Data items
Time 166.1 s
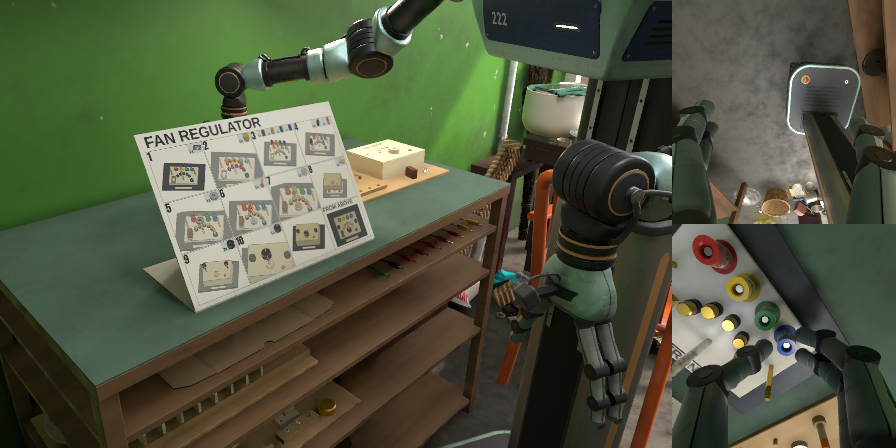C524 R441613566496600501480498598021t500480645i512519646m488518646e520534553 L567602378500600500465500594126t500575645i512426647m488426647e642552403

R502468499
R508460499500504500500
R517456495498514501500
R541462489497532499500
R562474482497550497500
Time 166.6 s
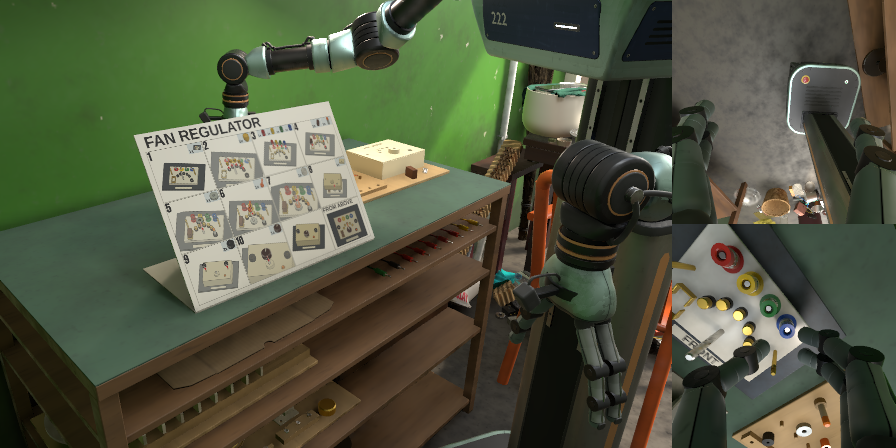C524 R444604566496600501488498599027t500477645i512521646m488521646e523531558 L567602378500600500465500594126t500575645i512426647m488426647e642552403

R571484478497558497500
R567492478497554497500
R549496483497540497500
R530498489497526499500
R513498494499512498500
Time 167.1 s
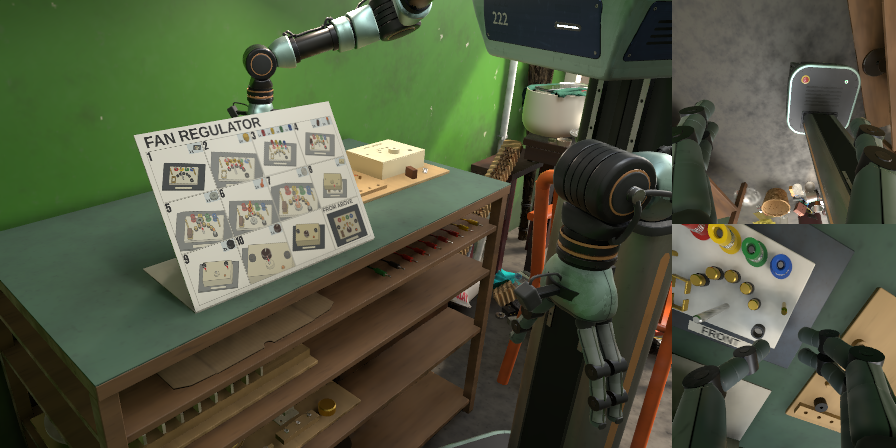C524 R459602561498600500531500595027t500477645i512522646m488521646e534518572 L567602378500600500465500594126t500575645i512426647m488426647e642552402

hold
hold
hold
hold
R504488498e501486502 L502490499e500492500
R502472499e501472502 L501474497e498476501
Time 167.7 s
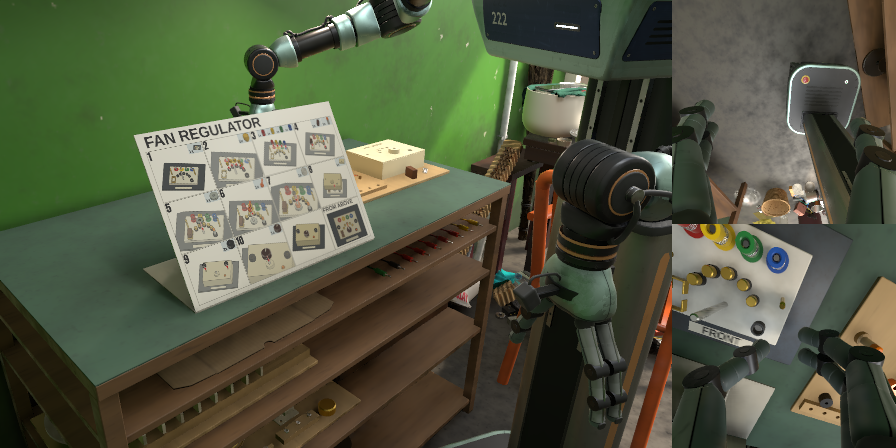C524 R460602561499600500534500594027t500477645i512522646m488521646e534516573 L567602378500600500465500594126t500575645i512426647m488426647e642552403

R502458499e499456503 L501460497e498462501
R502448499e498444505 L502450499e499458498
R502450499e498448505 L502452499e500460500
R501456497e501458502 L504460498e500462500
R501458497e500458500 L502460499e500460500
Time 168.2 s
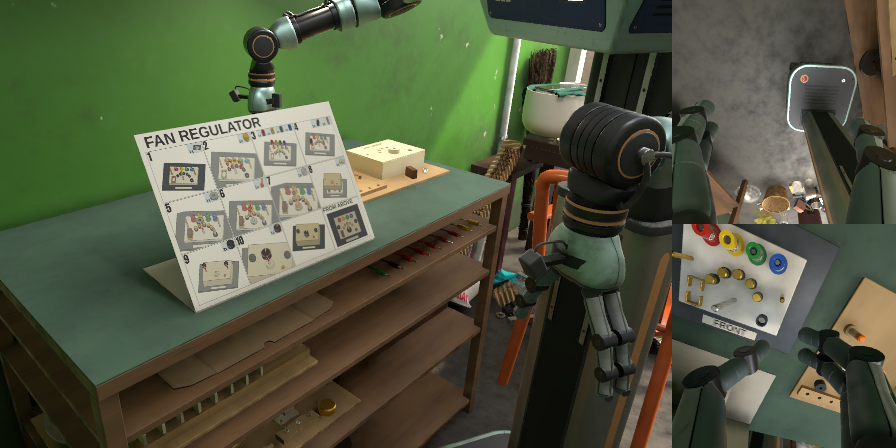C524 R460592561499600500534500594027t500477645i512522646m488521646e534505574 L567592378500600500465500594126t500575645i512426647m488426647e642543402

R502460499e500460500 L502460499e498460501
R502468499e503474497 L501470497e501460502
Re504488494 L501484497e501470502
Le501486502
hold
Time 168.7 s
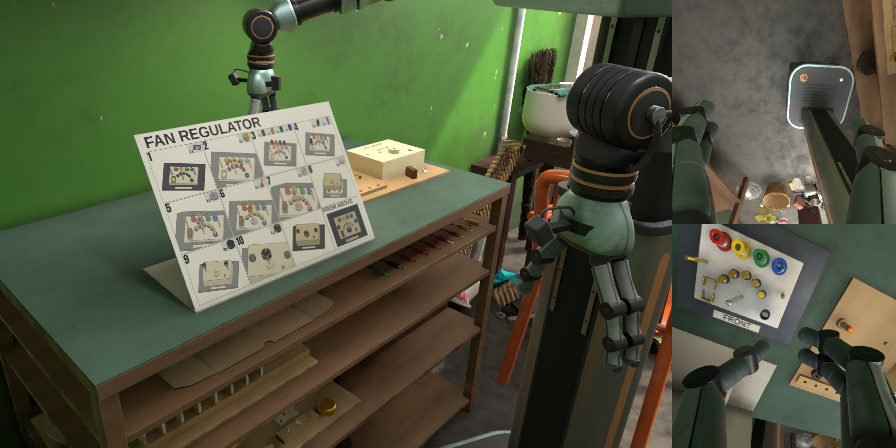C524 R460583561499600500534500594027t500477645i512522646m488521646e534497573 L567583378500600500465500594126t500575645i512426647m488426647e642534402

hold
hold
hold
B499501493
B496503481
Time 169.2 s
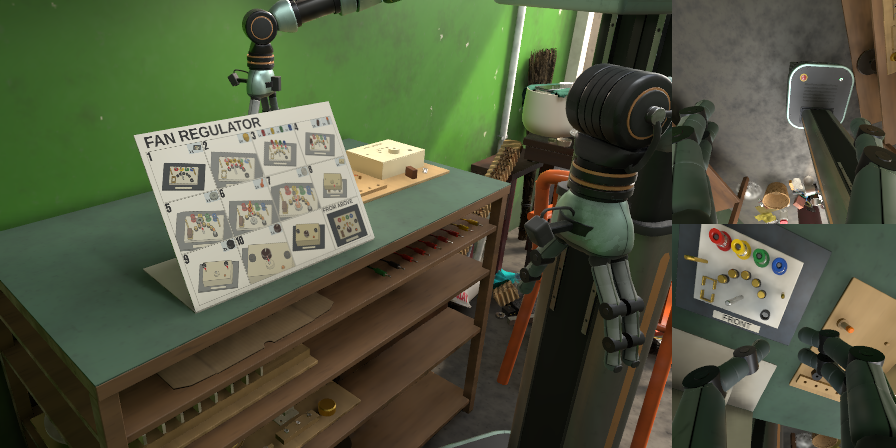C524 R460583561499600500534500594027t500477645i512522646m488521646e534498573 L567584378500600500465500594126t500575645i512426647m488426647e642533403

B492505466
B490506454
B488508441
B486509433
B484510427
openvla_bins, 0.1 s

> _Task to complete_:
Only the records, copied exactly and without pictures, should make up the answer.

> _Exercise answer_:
Time 166.1 s
C524 R441613566496600501480498598021t500480645i512519646m488518646e520534553 L567602378500600500465500594126t500575645i512426647m488426647e642552403

R502468499
R508460499500504500500
R517456495498514501500
R541462489497532499500
R562474482497550497500
Time 166.6 s
C524 R444604566496600501488498599027t500477645i512521646m488521646e523531558 L567602378500600500465500594126t500575645i512426647m488426647e642552403

R571484478497558497500
R567492478497554497500
R549496483497540497500
R530498489497526499500
R513498494499512498500
Time 167.1 s
C524 R459602561498600500531500595027t500477645i512522646m488521646e534518572 L567602378500600500465500594126t500575645i512426647m488426647e642552402

hold
hold
hold
hold
R504488498e501486502 L502490499e500492500
R502472499e501472502 L501474497e498476501
Time 167.7 s
C524 R460602561499600500534500594027t500477645i512522646m488521646e534516573 L567602378500600500465500594126t500575645i512426647m488426647e642552403

R502458499e499456503 L501460497e498462501
R502448499e498444505 L502450499e499458498
R502450499e498448505 L502452499e500460500
R501456497e501458502 L504460498e500462500
R501458497e500458500 L502460499e500460500
Time 168.2 s
C524 R460592561499600500534500594027t500477645i512522646m488521646e534505574 L567592378500600500465500594126t500575645i512426647m488426647e642543402

R502460499e500460500 L502460499e498460501
R502468499e503474497 L501470497e501460502
Re504488494 L501484497e501470502
Le501486502
hold
Time 168.7 s
C524 R460583561499600500534500594027t500477645i512522646m488521646e534497573 L567583378500600500465500594126t500575645i512426647m488426647e642534402

hold
hold
hold
B499501493
B496503481
Time 169.2 s
C524 R460583561499600500534500594027t500477645i512522646m488521646e534498573 L567584378500600500465500594126t500575645i512426647m488426647e642533403

B492505466
B490506454
B488508441
B486509433
B484510427
openvla_bins, 0.1 s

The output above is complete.